Brothers Slam Bank of America in Fraud Case

     (CN) – A caretaker drained an elderly man’s account in the months before his death by cashing forged checks at a Bank of America branch where employees failed to conduct “even the most minimal due diligence,” the man’s sons claim in court.
     In a Broward County lawsuit against Bank of America, brothers Philip and Anthony Makes claim caretaker Lemwell Seymour was permitted to cash a slew of forged checks on their 88-year-old father’s account.
     The father, John Makes, had purportedly hired Seymour through nonparty Valuecare at Home, a nurse registry whose website boasts it will “find a caregiver at the lowest rate for your needs.”
     According to the lawsuit, from April 2014 to January 2015, Seymour wrote more than 20 checks to himself in the total amount of $84,000, forging the signature of John Makes.

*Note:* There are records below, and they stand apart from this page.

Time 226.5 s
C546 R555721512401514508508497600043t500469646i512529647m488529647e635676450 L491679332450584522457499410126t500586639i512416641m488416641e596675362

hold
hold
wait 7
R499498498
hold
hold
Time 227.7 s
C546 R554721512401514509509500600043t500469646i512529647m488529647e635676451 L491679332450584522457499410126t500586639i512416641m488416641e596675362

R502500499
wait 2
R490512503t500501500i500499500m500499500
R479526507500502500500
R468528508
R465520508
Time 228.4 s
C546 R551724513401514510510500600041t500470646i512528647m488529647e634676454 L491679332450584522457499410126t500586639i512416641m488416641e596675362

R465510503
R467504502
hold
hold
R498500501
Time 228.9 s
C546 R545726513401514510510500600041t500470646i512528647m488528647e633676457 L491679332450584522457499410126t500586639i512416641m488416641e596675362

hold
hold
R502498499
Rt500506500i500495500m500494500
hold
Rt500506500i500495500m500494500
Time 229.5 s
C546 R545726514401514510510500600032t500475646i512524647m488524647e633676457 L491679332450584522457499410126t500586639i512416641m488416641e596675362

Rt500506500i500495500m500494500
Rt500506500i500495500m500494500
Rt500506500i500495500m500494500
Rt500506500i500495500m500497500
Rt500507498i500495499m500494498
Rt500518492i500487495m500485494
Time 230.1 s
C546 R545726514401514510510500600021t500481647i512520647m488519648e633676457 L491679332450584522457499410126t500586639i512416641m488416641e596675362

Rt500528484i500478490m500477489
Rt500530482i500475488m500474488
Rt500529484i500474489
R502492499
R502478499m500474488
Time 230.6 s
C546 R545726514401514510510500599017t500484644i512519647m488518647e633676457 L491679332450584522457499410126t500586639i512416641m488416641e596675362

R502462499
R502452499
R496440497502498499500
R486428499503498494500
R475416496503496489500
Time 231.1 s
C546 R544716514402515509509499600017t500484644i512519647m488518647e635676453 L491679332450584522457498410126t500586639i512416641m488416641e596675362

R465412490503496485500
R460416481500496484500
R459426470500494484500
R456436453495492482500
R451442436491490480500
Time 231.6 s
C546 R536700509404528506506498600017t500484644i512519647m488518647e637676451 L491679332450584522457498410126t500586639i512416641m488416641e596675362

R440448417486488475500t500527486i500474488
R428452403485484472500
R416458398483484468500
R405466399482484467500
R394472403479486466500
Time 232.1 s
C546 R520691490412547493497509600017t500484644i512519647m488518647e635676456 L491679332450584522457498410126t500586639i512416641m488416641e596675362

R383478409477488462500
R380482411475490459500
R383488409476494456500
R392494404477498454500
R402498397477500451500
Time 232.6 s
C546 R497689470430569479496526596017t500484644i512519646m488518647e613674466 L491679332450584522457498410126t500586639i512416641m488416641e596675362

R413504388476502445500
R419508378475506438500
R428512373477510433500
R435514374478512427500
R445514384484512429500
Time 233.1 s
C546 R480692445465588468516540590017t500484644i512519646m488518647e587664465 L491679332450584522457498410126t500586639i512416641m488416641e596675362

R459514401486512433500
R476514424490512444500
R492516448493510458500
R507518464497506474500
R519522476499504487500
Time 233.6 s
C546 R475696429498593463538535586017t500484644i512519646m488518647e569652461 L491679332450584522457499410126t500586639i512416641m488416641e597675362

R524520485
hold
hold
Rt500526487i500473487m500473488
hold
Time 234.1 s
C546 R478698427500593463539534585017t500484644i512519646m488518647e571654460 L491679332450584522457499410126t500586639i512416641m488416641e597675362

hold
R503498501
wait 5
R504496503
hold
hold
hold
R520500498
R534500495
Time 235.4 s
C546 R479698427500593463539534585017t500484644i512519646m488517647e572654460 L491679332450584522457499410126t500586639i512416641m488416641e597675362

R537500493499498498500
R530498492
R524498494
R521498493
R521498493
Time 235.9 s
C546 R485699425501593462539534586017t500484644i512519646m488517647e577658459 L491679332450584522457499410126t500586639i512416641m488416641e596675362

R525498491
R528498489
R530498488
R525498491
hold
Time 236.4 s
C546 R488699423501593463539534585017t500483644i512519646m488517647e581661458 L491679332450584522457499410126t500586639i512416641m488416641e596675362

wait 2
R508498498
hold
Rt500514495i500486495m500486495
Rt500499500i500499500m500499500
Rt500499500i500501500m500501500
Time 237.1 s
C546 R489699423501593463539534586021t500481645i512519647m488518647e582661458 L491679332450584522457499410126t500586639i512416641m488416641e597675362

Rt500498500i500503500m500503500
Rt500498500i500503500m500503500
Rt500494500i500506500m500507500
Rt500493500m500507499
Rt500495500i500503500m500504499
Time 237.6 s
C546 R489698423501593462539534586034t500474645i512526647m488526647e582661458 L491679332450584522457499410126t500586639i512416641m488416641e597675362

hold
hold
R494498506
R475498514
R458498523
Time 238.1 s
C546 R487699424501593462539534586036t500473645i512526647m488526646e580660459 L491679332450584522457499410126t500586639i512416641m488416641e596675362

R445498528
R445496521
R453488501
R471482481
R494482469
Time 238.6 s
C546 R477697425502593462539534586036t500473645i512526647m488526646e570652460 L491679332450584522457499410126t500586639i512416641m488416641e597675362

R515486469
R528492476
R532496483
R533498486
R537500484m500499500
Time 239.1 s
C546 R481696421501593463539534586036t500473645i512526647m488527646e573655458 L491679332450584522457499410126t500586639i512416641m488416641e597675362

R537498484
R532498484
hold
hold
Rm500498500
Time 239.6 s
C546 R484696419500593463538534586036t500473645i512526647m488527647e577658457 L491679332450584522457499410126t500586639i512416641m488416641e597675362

     Defendant Bank of America “aimlessly cashed” the checks despite “striking and obvious differences” between the check signatures and John Makes’ signature on file, the pleading claims.
     Makes had been a customer of the bank since 1994.
     His mental capacity had diminished in the final months of his life, making it difficult for him to recognize the fraud, the complaint alleges. The massive withdrawals from his account allegedly went unnoticed until his son Philip received power of attorney over him in January.
     The Fort Lauderdale Police Department arrested Seymour and charged him with elderly exploitation and check forgery in March, county records state. A fraud charge was tacked on later, the records indicate.
     John Makes passed away in April at the age of 88.
     According to the lawsuit, Bank of America refunded his family for several thousand dollars in debit card transactions by Seymour, but refused to reimburse the vast majority of the $84,000 worth of check withdrawals.
     In a letter to Philip Makes, the bank wrote that accountholders have a responsibility to monitor their withdrawal statements, and because a set 30-day window to recognize and report the alleged fraud was missed, the bank could not be held liable for the loss.
     “Your claim was not received within the allowable timeframes therefore, the Bank is not legally responsible for reimbursing you, ” Bank of America’s claims department wrote.
     Phil countered in the lawsuit that his father ostensibly could not review account statements, as Seymour was in a position to intercept them.
     The estate is represented by Brittany Henderson with Farmer Jaffe in Fort Lauderdale.
     Seymour’s defense attorney Eliot Lupkin did not respond to a Nov. 18 request for comment.
     Seymour has filed a not-guilty plea in the criminal case.